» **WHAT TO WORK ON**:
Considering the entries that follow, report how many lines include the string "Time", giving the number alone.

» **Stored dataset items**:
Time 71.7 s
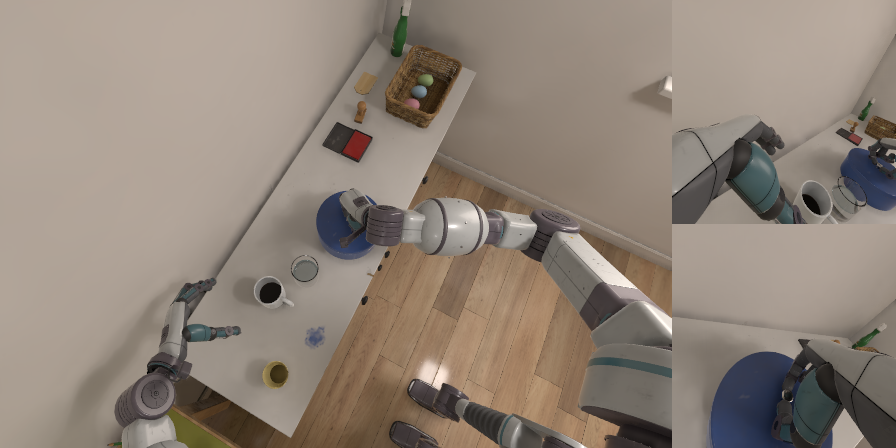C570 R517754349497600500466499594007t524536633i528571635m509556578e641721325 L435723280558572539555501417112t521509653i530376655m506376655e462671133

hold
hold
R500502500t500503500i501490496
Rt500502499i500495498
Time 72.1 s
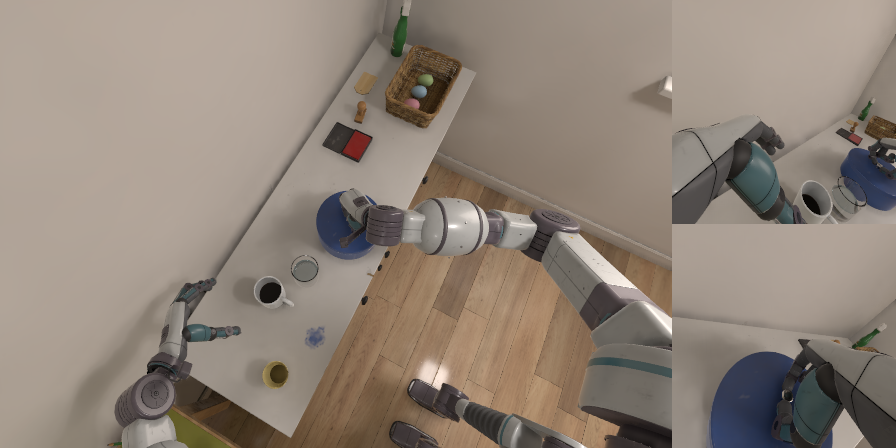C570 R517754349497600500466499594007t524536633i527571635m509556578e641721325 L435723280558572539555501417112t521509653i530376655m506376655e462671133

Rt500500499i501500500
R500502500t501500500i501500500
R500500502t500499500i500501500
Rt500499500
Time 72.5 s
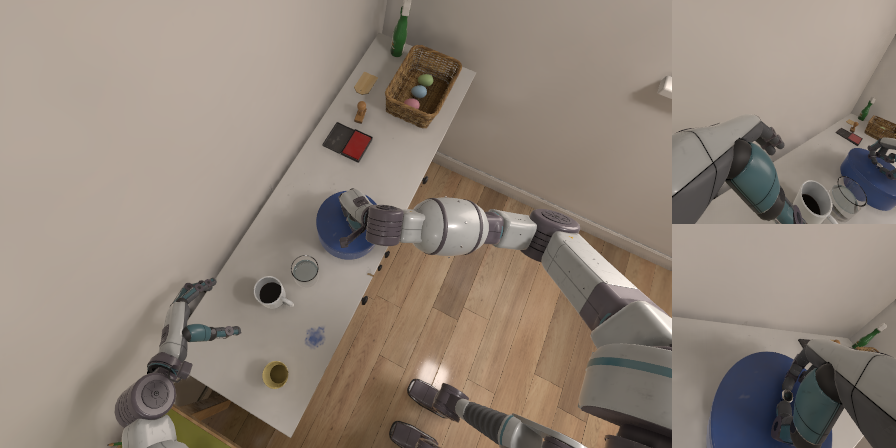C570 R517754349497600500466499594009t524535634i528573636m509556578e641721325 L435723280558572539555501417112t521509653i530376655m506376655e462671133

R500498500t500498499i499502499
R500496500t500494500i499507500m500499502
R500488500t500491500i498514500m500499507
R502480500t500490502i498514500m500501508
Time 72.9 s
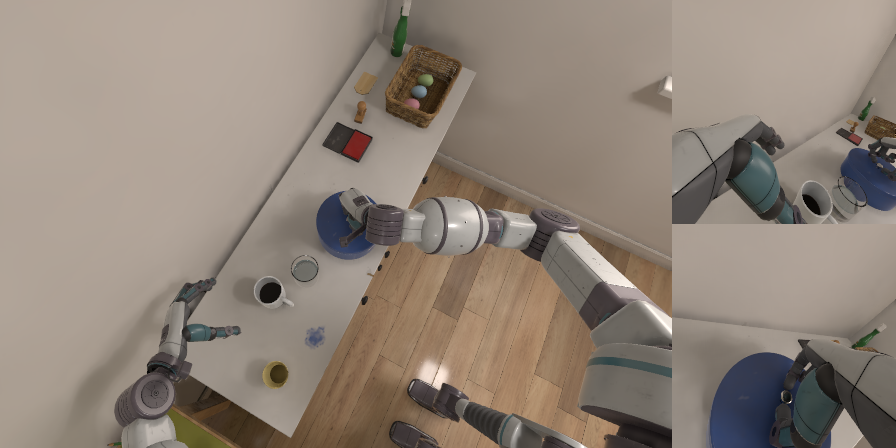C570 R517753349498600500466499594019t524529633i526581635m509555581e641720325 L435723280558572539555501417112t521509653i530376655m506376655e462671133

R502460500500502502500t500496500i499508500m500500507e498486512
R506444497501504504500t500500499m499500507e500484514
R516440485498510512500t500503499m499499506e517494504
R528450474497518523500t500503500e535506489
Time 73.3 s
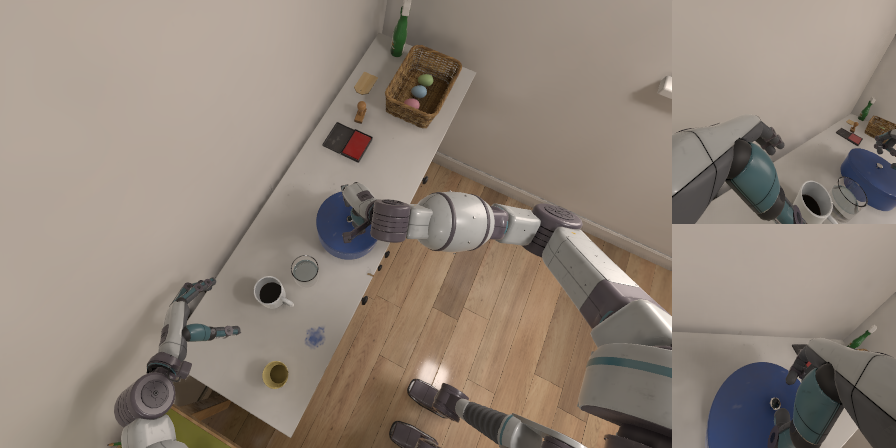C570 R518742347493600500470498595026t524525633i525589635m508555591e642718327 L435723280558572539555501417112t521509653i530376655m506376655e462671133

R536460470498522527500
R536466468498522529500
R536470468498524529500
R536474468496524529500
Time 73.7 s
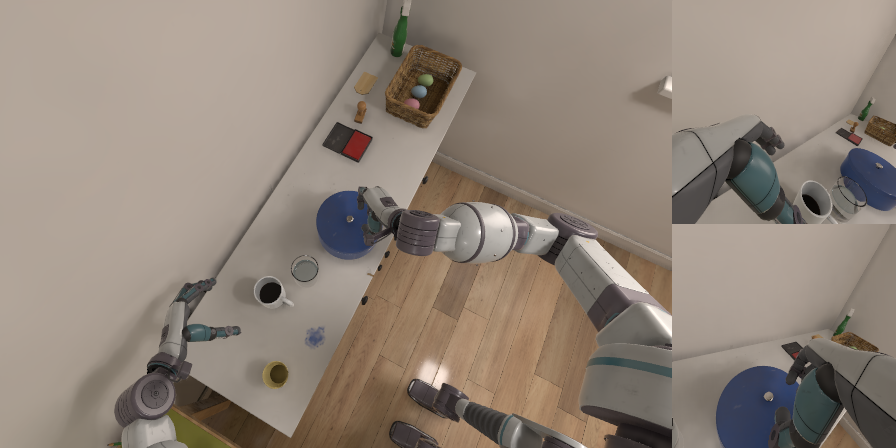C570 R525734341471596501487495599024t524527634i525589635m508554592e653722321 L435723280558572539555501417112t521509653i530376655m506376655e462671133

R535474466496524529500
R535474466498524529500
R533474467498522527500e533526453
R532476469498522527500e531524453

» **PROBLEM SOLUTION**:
6